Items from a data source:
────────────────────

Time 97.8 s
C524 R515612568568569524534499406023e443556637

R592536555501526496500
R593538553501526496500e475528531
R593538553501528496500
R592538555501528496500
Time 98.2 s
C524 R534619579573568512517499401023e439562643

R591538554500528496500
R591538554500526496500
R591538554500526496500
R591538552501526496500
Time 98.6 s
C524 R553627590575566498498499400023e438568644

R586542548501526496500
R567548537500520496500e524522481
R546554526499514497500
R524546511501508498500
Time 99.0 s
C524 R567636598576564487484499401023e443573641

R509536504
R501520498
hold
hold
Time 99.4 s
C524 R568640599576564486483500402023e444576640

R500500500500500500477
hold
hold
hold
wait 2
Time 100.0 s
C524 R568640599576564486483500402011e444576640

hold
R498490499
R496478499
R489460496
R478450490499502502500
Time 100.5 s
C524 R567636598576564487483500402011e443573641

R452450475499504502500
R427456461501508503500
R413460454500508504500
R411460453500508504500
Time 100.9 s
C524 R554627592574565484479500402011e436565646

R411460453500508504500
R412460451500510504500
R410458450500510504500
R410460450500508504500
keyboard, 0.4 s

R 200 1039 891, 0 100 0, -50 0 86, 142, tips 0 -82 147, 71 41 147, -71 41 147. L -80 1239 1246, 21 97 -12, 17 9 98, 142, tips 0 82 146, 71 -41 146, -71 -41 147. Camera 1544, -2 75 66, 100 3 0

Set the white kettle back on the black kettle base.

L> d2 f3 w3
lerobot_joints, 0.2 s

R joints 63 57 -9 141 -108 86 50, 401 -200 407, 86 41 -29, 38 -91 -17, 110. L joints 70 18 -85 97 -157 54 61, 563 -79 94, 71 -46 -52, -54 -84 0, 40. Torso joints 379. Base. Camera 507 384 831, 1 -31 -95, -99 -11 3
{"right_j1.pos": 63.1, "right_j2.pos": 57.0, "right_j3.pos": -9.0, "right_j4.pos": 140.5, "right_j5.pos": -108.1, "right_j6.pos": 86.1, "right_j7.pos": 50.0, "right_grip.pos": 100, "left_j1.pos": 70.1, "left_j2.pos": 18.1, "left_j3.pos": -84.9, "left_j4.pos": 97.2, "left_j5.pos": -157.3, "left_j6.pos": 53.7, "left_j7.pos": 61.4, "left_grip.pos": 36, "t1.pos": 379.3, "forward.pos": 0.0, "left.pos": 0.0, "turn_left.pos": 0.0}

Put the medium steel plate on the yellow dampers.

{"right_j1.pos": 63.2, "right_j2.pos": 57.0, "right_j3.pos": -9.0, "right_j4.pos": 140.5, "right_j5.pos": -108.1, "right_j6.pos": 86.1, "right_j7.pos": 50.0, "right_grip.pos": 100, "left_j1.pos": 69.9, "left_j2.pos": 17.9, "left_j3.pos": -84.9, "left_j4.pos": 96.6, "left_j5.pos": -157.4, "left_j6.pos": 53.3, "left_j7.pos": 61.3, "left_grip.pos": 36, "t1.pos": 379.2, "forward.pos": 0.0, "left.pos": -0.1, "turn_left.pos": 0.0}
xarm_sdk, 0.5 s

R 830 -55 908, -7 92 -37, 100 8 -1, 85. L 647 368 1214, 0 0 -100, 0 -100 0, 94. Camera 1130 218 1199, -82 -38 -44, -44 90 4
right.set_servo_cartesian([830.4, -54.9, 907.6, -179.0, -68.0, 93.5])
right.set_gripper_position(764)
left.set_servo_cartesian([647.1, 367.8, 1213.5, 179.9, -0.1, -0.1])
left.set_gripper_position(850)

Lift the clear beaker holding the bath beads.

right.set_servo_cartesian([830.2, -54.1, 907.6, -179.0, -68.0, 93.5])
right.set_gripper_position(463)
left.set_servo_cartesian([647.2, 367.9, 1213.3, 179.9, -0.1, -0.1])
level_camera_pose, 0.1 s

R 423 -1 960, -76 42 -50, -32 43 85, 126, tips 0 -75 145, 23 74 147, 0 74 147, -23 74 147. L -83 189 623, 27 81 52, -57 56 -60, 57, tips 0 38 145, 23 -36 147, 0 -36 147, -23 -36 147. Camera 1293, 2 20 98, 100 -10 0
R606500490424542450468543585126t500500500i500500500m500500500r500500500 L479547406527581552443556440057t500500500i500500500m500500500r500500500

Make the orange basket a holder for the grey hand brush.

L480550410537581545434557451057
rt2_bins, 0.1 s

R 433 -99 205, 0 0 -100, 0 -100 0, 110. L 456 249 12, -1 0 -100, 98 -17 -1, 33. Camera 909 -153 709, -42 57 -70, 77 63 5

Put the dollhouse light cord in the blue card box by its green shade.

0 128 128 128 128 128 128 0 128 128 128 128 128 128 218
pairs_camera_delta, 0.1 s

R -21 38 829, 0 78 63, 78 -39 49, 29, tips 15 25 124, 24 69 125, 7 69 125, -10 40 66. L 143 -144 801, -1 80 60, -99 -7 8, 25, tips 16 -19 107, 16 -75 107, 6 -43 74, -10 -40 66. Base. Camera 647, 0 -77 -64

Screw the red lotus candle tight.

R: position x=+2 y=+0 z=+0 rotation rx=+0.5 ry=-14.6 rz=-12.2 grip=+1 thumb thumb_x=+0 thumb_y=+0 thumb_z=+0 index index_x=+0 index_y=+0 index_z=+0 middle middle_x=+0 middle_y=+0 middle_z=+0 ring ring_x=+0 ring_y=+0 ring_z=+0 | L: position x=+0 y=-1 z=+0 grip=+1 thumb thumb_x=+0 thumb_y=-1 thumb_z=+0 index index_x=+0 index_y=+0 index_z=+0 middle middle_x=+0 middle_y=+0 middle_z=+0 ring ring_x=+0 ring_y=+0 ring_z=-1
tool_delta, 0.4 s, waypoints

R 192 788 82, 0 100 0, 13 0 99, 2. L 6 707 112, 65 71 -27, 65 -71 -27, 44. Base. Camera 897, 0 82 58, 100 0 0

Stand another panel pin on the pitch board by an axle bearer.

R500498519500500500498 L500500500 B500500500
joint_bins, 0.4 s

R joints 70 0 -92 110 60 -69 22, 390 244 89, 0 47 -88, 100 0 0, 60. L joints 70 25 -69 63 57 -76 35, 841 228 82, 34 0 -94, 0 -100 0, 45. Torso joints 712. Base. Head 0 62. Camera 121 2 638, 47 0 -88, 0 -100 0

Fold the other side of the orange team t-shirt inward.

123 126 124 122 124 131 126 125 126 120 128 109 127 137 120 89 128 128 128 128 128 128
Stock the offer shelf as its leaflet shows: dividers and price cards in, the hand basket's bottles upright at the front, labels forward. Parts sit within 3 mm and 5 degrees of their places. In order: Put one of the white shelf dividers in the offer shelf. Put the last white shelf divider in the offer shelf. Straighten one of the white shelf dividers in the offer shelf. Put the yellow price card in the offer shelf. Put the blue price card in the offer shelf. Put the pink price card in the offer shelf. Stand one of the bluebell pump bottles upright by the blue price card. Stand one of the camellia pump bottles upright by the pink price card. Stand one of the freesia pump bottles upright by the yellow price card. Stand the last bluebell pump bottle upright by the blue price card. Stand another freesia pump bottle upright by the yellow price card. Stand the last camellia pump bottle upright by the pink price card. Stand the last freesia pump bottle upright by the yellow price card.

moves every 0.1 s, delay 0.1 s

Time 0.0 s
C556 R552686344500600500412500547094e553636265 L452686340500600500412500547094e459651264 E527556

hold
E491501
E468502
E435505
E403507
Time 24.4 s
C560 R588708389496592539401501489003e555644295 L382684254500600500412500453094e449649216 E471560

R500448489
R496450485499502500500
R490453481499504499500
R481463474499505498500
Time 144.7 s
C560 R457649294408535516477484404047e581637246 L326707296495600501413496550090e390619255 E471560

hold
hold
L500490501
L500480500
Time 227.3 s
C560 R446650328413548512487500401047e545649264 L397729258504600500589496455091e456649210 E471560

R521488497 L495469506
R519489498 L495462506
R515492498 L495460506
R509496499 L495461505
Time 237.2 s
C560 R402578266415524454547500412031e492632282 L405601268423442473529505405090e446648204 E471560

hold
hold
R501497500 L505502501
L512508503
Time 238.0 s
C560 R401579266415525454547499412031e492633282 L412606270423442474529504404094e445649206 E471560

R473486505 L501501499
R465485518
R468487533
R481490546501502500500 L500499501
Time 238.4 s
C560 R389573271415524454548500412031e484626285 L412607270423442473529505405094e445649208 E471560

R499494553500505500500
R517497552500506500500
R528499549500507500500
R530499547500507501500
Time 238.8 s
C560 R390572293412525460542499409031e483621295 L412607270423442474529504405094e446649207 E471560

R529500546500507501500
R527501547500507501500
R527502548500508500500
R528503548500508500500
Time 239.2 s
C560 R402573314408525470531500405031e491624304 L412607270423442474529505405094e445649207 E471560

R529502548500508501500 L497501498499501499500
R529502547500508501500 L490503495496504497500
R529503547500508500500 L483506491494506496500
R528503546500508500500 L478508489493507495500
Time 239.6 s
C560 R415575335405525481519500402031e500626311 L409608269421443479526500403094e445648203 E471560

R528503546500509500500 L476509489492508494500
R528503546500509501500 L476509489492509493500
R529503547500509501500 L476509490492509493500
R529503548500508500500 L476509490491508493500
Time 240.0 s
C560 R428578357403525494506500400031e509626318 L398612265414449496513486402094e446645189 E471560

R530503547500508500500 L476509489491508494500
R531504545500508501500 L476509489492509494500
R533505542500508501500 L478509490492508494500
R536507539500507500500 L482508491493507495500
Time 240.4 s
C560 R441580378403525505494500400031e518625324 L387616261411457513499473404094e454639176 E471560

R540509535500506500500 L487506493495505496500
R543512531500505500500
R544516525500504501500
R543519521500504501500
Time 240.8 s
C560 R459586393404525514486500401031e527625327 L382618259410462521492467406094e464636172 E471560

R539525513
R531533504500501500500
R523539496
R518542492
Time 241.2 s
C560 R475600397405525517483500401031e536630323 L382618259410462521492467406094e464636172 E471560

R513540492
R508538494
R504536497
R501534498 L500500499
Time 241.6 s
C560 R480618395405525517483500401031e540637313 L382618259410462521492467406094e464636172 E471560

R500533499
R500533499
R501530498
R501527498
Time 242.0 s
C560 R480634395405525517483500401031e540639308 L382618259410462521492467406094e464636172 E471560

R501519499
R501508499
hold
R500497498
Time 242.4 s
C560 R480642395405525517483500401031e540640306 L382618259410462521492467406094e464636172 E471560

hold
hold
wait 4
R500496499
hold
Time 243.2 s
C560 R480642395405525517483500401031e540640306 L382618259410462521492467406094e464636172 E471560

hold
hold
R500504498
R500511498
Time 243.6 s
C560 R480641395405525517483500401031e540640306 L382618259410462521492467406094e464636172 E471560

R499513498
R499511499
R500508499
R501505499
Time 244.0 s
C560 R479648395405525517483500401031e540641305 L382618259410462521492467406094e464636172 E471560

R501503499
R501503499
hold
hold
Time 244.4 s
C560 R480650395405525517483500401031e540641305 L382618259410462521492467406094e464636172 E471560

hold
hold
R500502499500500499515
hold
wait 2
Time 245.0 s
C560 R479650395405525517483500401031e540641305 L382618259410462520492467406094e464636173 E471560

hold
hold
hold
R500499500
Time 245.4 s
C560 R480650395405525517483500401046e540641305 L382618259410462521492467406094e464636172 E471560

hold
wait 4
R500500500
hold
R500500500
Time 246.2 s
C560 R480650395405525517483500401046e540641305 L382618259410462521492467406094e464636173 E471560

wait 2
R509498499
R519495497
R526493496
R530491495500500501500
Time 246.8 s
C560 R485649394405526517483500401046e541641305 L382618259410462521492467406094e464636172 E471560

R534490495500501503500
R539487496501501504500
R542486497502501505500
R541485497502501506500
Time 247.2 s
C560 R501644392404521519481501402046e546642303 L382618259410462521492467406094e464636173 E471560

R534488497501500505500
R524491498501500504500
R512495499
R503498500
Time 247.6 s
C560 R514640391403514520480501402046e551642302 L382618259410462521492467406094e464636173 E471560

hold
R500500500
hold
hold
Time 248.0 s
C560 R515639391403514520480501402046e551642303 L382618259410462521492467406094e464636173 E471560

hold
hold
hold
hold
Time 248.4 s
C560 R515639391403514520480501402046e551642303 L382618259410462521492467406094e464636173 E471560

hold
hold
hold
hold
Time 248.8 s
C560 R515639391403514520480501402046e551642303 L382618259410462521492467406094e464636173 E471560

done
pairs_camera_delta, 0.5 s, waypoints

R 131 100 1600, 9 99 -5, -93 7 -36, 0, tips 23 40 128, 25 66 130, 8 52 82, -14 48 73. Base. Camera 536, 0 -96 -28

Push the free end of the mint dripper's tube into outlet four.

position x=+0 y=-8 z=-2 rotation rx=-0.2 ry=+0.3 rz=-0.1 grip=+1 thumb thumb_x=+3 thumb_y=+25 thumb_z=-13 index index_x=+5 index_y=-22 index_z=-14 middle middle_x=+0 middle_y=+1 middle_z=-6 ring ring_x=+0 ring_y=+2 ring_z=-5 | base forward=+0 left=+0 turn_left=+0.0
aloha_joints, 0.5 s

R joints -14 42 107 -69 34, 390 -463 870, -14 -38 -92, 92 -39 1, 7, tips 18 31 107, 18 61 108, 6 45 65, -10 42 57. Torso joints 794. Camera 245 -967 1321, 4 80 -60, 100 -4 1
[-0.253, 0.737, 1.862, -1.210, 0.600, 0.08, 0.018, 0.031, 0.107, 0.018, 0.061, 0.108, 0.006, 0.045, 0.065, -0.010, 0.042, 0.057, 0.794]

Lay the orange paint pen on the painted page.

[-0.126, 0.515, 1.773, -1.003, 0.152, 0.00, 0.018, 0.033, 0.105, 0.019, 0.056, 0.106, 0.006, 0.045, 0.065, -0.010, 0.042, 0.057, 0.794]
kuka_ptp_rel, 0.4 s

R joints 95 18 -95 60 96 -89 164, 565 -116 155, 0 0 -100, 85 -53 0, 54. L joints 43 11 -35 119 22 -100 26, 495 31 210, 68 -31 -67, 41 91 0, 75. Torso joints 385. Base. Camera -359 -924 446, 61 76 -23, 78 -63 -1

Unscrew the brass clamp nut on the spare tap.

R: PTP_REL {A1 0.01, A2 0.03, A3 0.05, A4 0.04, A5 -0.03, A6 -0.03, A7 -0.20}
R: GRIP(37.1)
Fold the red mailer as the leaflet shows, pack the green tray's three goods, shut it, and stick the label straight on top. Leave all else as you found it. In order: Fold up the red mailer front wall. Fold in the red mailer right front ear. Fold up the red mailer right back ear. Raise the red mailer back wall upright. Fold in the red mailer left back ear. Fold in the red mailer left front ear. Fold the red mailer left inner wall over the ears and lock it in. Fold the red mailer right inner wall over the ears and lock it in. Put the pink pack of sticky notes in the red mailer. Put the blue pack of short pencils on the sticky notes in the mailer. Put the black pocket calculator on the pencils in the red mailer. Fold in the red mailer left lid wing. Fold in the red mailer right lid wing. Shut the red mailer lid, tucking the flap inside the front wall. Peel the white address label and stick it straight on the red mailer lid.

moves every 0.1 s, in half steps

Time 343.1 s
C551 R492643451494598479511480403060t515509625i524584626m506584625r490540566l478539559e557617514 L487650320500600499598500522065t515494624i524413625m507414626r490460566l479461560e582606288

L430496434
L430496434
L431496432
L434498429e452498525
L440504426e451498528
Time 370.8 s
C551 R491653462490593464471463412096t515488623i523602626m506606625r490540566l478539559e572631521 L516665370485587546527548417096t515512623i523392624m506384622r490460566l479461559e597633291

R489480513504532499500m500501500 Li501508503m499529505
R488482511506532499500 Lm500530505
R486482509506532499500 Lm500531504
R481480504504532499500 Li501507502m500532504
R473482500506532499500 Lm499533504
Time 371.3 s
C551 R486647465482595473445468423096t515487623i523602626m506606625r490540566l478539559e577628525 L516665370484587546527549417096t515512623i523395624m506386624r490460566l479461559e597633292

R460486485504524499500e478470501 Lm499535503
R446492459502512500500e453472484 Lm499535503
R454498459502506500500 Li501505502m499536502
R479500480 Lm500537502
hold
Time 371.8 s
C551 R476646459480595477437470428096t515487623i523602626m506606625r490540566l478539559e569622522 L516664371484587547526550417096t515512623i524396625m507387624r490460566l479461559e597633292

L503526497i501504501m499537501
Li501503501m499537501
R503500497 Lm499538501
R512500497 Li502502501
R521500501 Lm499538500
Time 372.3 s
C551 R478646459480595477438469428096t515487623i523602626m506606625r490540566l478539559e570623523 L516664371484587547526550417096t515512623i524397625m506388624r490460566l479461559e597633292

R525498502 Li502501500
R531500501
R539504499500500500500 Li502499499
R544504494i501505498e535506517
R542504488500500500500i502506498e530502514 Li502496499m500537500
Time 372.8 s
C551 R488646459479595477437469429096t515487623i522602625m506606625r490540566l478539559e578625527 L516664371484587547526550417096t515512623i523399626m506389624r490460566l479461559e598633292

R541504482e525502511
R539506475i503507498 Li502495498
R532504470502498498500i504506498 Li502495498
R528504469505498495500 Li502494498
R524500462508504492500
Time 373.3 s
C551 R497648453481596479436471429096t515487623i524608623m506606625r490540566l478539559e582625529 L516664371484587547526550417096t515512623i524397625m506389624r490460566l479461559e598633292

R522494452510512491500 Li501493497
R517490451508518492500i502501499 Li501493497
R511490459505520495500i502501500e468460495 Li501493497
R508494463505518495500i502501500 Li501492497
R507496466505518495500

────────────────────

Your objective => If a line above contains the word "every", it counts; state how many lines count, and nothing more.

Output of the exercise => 2